Demidowa
żyjąca drobno w długim cieniu Tamtych, teraz nawet w ostatnim dniu, u drzwi, jak zawsze, nasłuchująca czy wejść ma do Nich znowu, czy dadzą znak, dostąpi razem z Nimi łaski męczeństwa; razem i po równo; tu, w norze piwnicznej domu Ipatiewa. Jedno jest pewne: skromnego herbu, schludna, taką pozostała do końca.
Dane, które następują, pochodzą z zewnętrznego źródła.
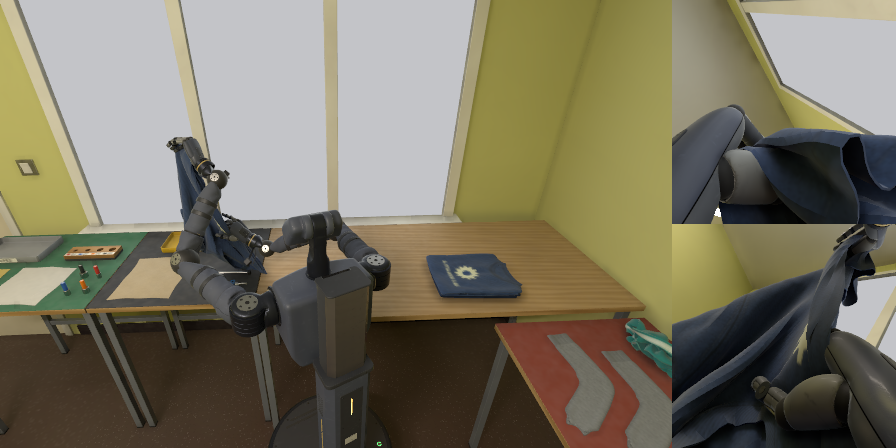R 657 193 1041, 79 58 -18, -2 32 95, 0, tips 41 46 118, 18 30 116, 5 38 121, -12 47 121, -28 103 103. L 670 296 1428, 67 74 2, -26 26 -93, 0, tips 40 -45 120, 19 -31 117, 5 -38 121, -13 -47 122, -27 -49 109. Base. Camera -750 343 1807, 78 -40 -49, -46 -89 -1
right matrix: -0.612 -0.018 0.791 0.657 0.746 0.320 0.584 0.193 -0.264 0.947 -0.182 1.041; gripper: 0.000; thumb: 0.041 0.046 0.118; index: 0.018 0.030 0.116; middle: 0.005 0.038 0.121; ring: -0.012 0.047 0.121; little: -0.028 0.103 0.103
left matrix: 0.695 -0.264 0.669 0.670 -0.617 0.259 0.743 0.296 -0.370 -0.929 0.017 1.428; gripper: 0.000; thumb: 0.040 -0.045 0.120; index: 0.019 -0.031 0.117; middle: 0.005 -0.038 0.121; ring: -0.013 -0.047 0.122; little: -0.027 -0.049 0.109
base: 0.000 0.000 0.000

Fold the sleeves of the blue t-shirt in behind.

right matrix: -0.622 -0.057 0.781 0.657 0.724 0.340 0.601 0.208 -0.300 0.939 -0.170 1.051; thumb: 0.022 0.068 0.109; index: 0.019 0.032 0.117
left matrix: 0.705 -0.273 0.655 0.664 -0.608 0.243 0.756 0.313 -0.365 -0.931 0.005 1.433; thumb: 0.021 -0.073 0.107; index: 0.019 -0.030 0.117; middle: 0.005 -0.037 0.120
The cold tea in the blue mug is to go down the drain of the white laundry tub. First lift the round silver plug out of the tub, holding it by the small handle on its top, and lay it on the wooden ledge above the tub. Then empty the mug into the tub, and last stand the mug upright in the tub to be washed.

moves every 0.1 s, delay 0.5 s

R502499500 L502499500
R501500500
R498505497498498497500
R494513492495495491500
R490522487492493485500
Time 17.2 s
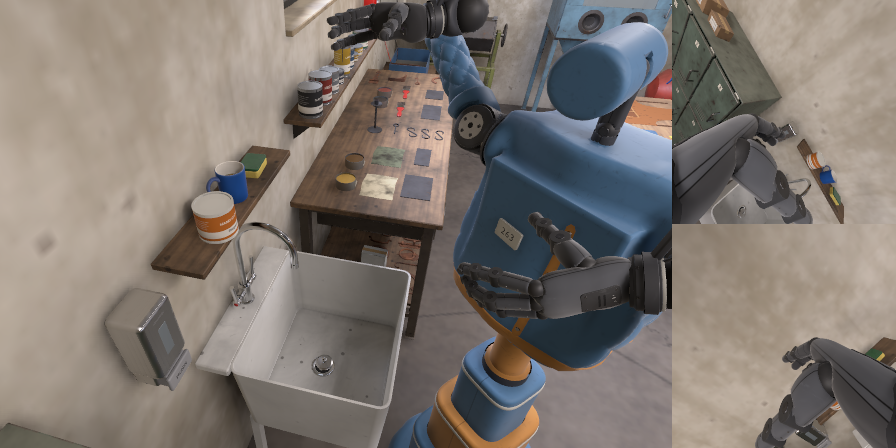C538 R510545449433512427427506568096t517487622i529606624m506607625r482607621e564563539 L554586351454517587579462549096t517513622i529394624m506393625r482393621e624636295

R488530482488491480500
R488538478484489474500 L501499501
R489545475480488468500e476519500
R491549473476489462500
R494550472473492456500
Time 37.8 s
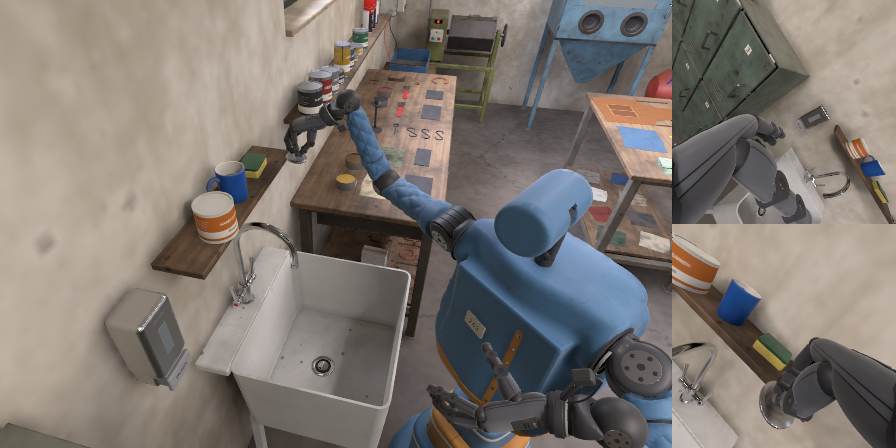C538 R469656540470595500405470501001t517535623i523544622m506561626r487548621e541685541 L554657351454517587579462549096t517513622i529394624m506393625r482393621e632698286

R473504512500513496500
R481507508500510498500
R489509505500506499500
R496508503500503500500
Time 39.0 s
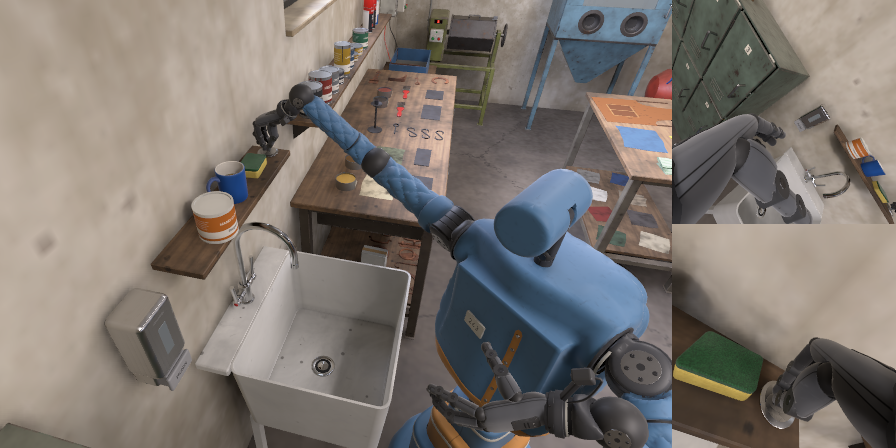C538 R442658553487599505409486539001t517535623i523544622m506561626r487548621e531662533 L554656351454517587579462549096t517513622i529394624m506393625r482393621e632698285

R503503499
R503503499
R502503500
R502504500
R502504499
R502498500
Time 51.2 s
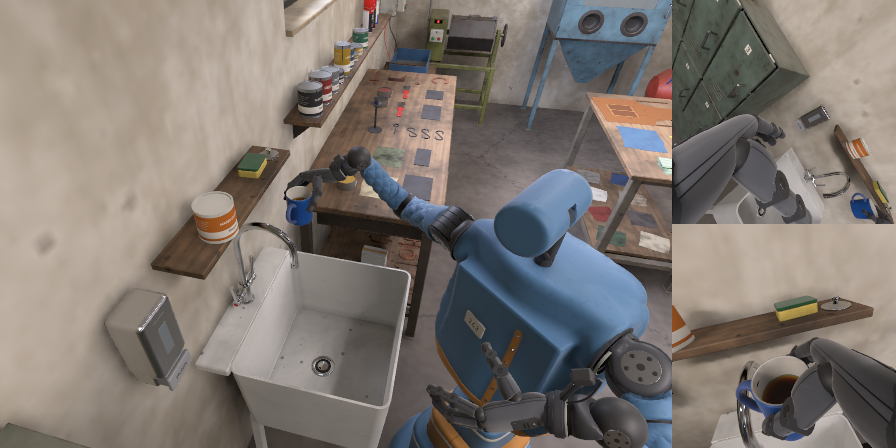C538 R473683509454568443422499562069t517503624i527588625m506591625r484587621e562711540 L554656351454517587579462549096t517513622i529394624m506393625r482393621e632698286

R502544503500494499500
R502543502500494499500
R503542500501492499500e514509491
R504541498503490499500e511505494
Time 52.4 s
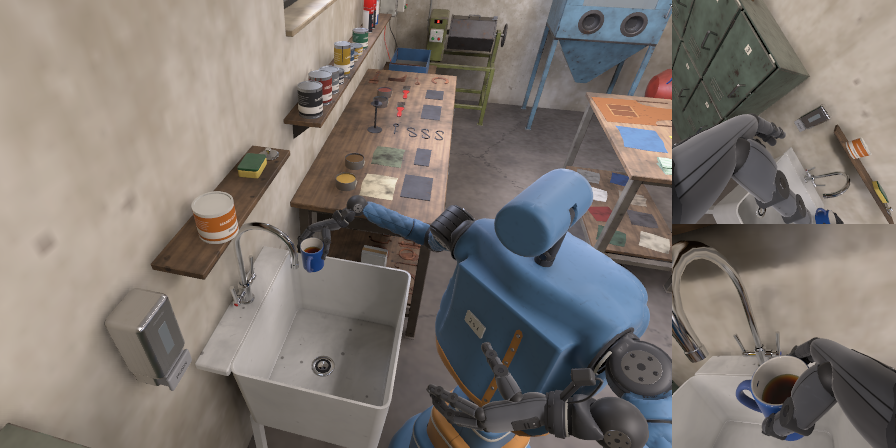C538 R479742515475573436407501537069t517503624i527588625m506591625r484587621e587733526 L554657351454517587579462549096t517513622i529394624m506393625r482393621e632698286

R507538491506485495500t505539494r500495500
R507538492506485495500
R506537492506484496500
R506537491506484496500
Zadziwia wyraz twarzy tej właśnie Umarłej: ni śladu po zgrozie czy po męce, nic prócz z a w s t y d z e n i a jakby i żalu, iż na gorsecie, u dołu, w miejscu gdzie jedwab w lila niemal dotyka płatków jej sromu jest, istny wstyd! ta w całym mętliku ostatnich paru dni niezauważona przez nią, a przeto i nie sprana czym prędzej, plamka krwi miesięcznej.
Anna Demidowa – zgładzona w Jekatierynburgu razem z rodziną Romanowych.
Forma prezentowana w przeglądarce internetowej nie odzwierciedla
dokładnie zapisu drukowanego. Zapraszamy do zapoznania się z oryginalnym
układem literniczym dostępnym w postaci skanu - wyświetl plik PDF (w nowej zakładce)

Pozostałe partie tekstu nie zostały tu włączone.